Não é apenas um ou outro conhecimento isolado que entrega valor. O impacto real do design vem da articulação entre saberes, da colaboração entre pessoas e disciplinas.
Isso inclui desenvolvedores, clientes, analistas, gerentes de produto e, claro, os da ponta final — que também motiva o início de tudo: quem vai usar o que estamos projetando.
Designers de interface não desenham apenas belezas com autolayout
Designers de UI não estão ali só para desenhar botões ou dashboards bonitos, por exemplo. Também pensam em consistência visual, legibilidade, acessibilidade, identidade, fricção e resultado. Analisam dados, refinam interações e tomam decisões baseadas em contexto.
São facilitadores de experiência, não apenas geradores de mockups.
Ferramentas como o Google Stitch (e, em breve, o Figma Make) são capazes de “automatizar a tradução de intenções básicas em layout e código”. E sim, isso é um avanço técnico importante.

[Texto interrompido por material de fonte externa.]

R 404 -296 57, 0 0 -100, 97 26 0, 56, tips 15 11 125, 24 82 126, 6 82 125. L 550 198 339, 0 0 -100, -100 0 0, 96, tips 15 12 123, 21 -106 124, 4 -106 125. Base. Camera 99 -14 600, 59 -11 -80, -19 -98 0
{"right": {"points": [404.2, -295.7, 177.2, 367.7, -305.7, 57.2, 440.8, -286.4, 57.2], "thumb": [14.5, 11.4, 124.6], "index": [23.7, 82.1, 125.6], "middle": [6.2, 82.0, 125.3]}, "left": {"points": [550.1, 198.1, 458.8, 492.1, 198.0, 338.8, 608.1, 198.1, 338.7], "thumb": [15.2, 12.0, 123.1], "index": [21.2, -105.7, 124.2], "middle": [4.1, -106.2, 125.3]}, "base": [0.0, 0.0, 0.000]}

Confundir esse processo com “design” em sua totalidade é como dizer que imprimir uma ilustração é o mesmo que compor uma obra original.
A IA não sabe porquê certas decisões são melhores. Ela prevê padrões com base em dados anteriores. Ela “quase” não percebe contexto, não entende cultura, propósito, nuance. Ela não questiona.
UI sem pensamento crítico vira skin
O fim dos designers de UI ou o começo de algo maior? A ideia do “fim do design de UI” é, no fundo, sensacionalista.
O que realmente está em curso é a evolução do papel dos designers.
Designers são importantes (talvez mais do que nunca) para:
- Criar prompts eficazes,Interpretar resultados com contexto,Ajustar decisões automatizadas com responsabilidade,Orquestrar experiências significativas, éticas e inclusivas.
Mais do que construir telas, designers curam e projetam sistemas — e não fazem isso a sós. O design é um ato colaborativo. Aproxima pessoas. Revela complexidades que um algoritmo sozinho não pode enxergar.
Design é meio, não fim
A prática do design é feita de intuição, contexto, escuta, refinamento e experiência vivida. Então, quando li aquele título e vi seus mais de 200 aplausos, pensei no quanto ainda nos empurram para um reducionismo que insiste em “separar as cores” da profissão ou para previsões apocalípticas na área devido ao ferramental.
Como se o design pudesse existir isolado, descolado de pensamento crítico, de colaboração entre equipes, de intencionalidade no fazer.
Talvez o que esteja acabando não seja o designer de interfaces, que entrega resultado visual no Figma ou noutro lugar, mas sim a ilusão de que ele pode existir sozinho ou apenas com esse conhecimento.
Ou a ilusão de que basta dominar ferramentas, seguir KPIs ou outros botões mágicos do momento. E não, não quero dizer que autolayout não é importante ou que KPIs não servem. O que faz falta é termos clareza do que estamos fazendo com intenção e bagagem como profissional multidisciplinar; seja com lápis de cor ou pixels.
Referências
- Njenga, J. (2025). I Tested Google Stitch AI and Discovered the End of UI Designers. Generative AI.Caran d’Ache. (s.d.). Nos savoir-faire. Caran d’Ache Switzerland.Figma. (2025). Figma Make.